Too many hit points???

Iron_Chef

Mongoose
Does anyone else think that Conan should put an even lower cap on hit points?

My players just hit third level with around 30 hit points each. There is a huge difference between 10 (1st), 20 (2nd) and 30 hit points (3rd), especially with a nice mail hauberk and steel cap (DR 7). Fights go longer, and while still scary so far, the PCs are starting to mow down opponents too easily for my taste... the dreaded D&D power escalation.

Some ideas I have for keeping combat terrifying:

OPTION 1
Hit points = CON + STR mod + Toughness feat. No HD/level. The only way to get more hit points is to raise your stats or buy the Toughness feat. Monsters, on the other hand, use HD as per standard rules.

OPTION 2
Hit points = CON + STR mod + Toughness feat + (CON mod + STR mod divided by 2 per level)

OPTION 3
Hit Points = CON + STR divided by 2 + Toughness feat. Variable hit points by class per level. Barbarians, Borderers and Soldiers gain 3/level from 2nd level on. Nobles, Nomads, Pirates and Tghieves gain 2 hit points. Scholars gain 1 hit point.
 
I can think of two reasons not to reduce HP any further.

Reason #1: Lots of HP fits the heroic mold Howard presented. Unless they take a deathblow, high-level characters can fight nearly forever, heaping piles of corpses about them.

Reason #2: The game is already deadly enough. Weapon damage is a lot higher, opponents are easier to hit (and so are you), and the Massive Damage threshold has been lowered to a mere 20 HP with a much more difficult save.

Of course, you've been running the game and I'm just serving as a rules analyst. But your first option seems way too cruel, and doesn't reflect a character's increasing skill in combat. The other two seem perfectly reasonable, though it looks like scholars will take it in the pants no matter what.
 
Something I thought was odd...

They up-gunned all the weapon damage... but also up-gunned the classes hit dice.

Why do both?

I would have reduced the hit dice (Scholar d4, thief d6, soldier d8, barbarian d10), and made Massive Damage equal to HALF YOUR CURRENT hit points.

-B
 
Bailywolf said:
Something I thought was odd...

They up-gunned all the weapon damage... but also up-gunned the classes hit dice.

Why do both?

I would have reduced the hit dice (Scholar d4, thief d6, soldier d8, barbarian d10), and made Massive Damage equal to HALF YOUR CURRENT hit points.

-B

The only mod I'm considering is lowering Massive damage. I'm considering one of these:
Attribute based (CON)
FIXED (10 or 15?)
Attribute Modified (10 + CON MOD)

Though I'm leaning towards the last one.
 
You can always use “Star Wars” system, also called “Vitality and Wound Points” in the new “Unearthed Arcana”. Basically you have your Con Stat as Wound Points and your hp are Vitality, which, is the classic hp ability of turning a direct hit into a glancing blow. Vitality works like normal hp until they are gone you start taking Wound Point damage. Taking Wound Point damage causes you to become fatigued and you have to save vs. being stunned, the worse the damage the harder the save.
The big catch is crits don’t do the damage multiplier anymore but instead go strait into Wound Points! Which makes a crit a very seroius thing indeed, no matter what your level. (Also in DnD normal “Cure Spells” don’t heal Wound Point damage, only Vitality, which tends to come back fairly quickly anyway)
There are a few more details of course but that is the crux of the biscuit, check out "Star Wars" or "Unearthed Arcana" for full details if you’re interested
 
Anonymous said:
You can always use “Star Wars” system, also called “Vitality and Wound Points” in the new “Unearthed Arcana”...
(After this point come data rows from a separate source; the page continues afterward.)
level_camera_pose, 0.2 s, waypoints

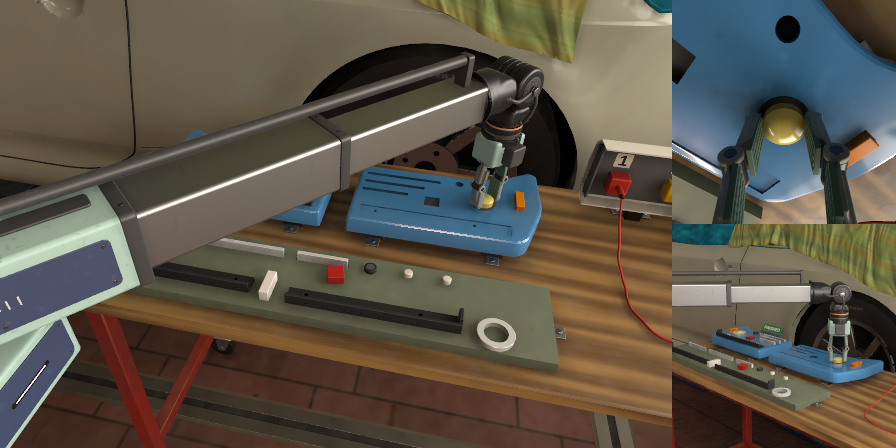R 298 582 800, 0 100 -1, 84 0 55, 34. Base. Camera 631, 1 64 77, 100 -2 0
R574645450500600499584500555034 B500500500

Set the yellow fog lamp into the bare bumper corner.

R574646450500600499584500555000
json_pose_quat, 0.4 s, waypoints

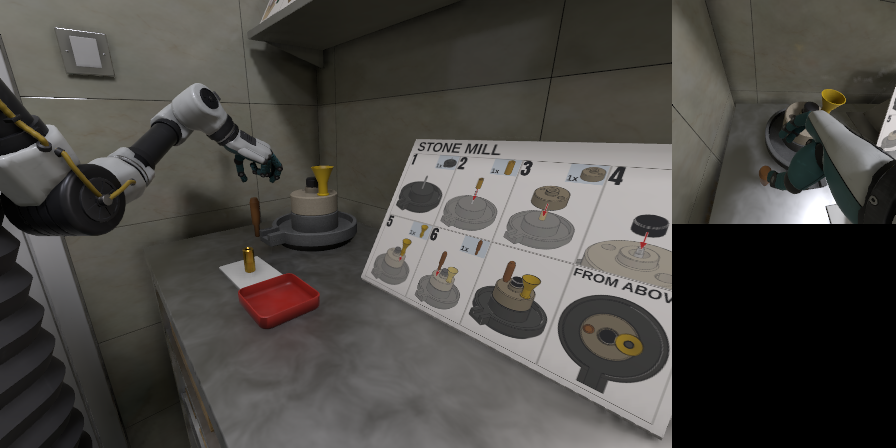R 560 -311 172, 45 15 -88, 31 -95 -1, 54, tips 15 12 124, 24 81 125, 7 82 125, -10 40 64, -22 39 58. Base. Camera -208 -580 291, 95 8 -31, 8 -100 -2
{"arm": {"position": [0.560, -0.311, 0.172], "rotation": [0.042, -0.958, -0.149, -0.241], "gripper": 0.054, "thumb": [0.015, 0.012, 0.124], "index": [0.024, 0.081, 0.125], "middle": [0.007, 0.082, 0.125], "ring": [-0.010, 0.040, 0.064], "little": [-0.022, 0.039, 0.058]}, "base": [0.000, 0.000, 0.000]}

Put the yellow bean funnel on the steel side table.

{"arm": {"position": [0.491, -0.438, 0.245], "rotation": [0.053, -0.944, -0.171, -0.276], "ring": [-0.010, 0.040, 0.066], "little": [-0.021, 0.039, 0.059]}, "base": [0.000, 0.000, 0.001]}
I have read about an alternate version of this (I can't recall which game uses it) in which Hit POints are kind of a 'reserve' of vitality.

You can take damage up to your Constitution (perhaps plus a point or two per level), and by resting or patching up your wounds you can move points from your big HP reserve into your small Vitality reserve...

It's more complicated than this, but makes for a game which is immediatly lethal, but one in which characters can somewhat recover between encounters even in settings with no healing magic...

Anyone know which d20 variant this is from?

-B
 
I'd say, instead of changing HP, change what you throw at them. I was very near a TPK last weekend with 6th level characters in full armor -- It may have gone worse for them if the gunderland soldier hadn't remembered that he should have had a higher DV due to his shield midway through combat -- I retroactively gave him 10 hp back as compensation and he ended combat with only 3 left!
 
Bailywolf, i think your thinking about reserve points from the unearthed arcana book. Reserve points do not help you in combat, however they help characters recover quickly after a battle, allowing them to continue on their adventure instead of having to stop and rest for a day after a combat encounter.